FALL LENA In Kiel, Hannover und Hamburg gibt es Ambulanzen für Menschen, die sich pädophile Neigungen eingestehen. Der Verein Dunkelziffer verlangt, die Opfer besser im Blick zu behalten

Für die Patienten kommt es darauf an, ihr Schicksal anzunehmen und Risikosituationen zu erkennen

Pädophile, die sich ihrer gefährlichen Neigung bewusst sind, können sich seit Mittwoch auch in Hamburg Hilfe holen. Am Universitätsklinikum Eppendorf (UKE) wurde der sechste Standort des Forschungs- und Präventionsprojekts „Dunkelfeld“ eröffnet. Weitere Anlaufstellen im Norden, bei denen sich Männer freiwillig und vertraulich behandeln und beraten lassen können, gibt es in Kiel und Hannover.

Der 18-jährige David H., der in Emden die elfjährige Lena ermordet haben soll, gehört einerseits zur Zielgruppe des Projekts, weil er nach einem gewissen Vorlauf selbst auf sein Problem aufmerksam gemacht hat. Durch seine Anzeige bei der Polizei geriet er jedoch kriminalistisch gesprochen ins „Hellfeld“ statistisch erfasster Taten. Für solche Fälle gibt es an den sexualmedizinischen Instituten der Universitäten schon seit vielen Jahren therapeutische Angebote.

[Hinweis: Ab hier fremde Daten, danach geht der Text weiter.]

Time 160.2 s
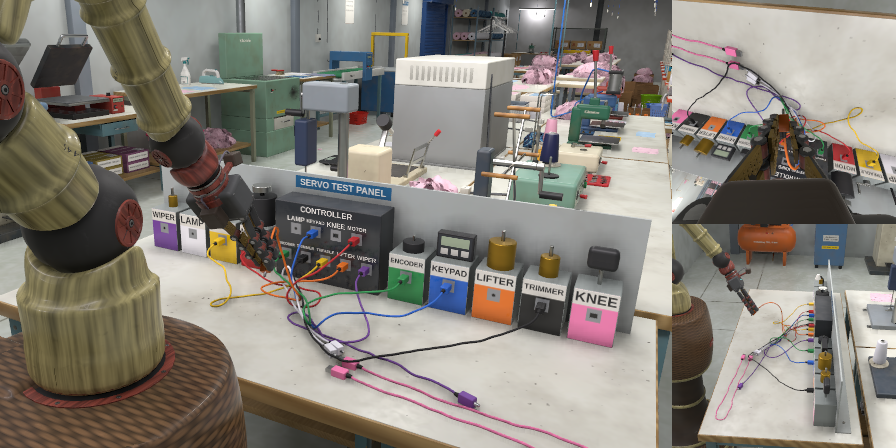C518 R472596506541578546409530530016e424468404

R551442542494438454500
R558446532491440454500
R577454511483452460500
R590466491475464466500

Die Erfolgsaussichten seien gar nicht schlecht, sagt Hartmut Bosinski, Professor für Sexualmedizin am Uniklinikum Kiel. Hellfeld-Studien zufolge würden nur 20 Prozent derer, die sich behandeln lassen müssten, rückfällig. Eine vertiefte Untersuchung, bei der die Patienten nach weiteren, nicht bekannt gewordenen Taten gefragt wurden, habe allerdings eine Rückfallquote von 50 Prozent ergeben.

„Beim Dunkelzifferprojekt gehe ich von der Logik her davon aus, dass die Rückfallquote geringer sein wird“, sagt Bosinski. Weil das Projekt aber erst 2005 in Berlin angelaufen ist, ließen sich dazu noch keine empirisch fundierten Aussagen machen. Eine geringere Rückfallquote bei Dunkelziffer erwartet er deshalb, weil die Patienten hier selbst die Initiative ergreifen, ihre Krankheit anzugehen – eine gute Voraussetzung für eine Therapie. Häufig litten Pädophile unter einer Wahrnehmungsverzerrung und müssten erst lernen, sich in die Perspektive ihrer Opfer zu versetzen, sagt der Mediziner: „Die denken gar nicht darüber nach, was das mit den Opfern macht.“

Bosinski zufolge ist die pädophile Neigung „im Gehirn verdrahtet“. Für die Patienten komme es deshalb darauf an, ihr Schicksal anzunehmen, es nicht auszuleben und Risikosituationen zu erkennen. Bosinski plädiert für eine „Entdämonisierung“: Diese nämlich würde Pädophile ähnlich wie Alkoholiker in die Lage versetzen, offen mit ihrer Krankheit umzugehen – und dem Risiko auszuweichen, weil sie es ansprechen können. Ein Problem bleibe, dass die Patienten ihre Sexualität nicht leben könnten. Um es ihnen zu ermöglichen, damit fertigzuwerden, ist nach Bosinskis Meinung eine Unterstützung durch Medikamente nötig.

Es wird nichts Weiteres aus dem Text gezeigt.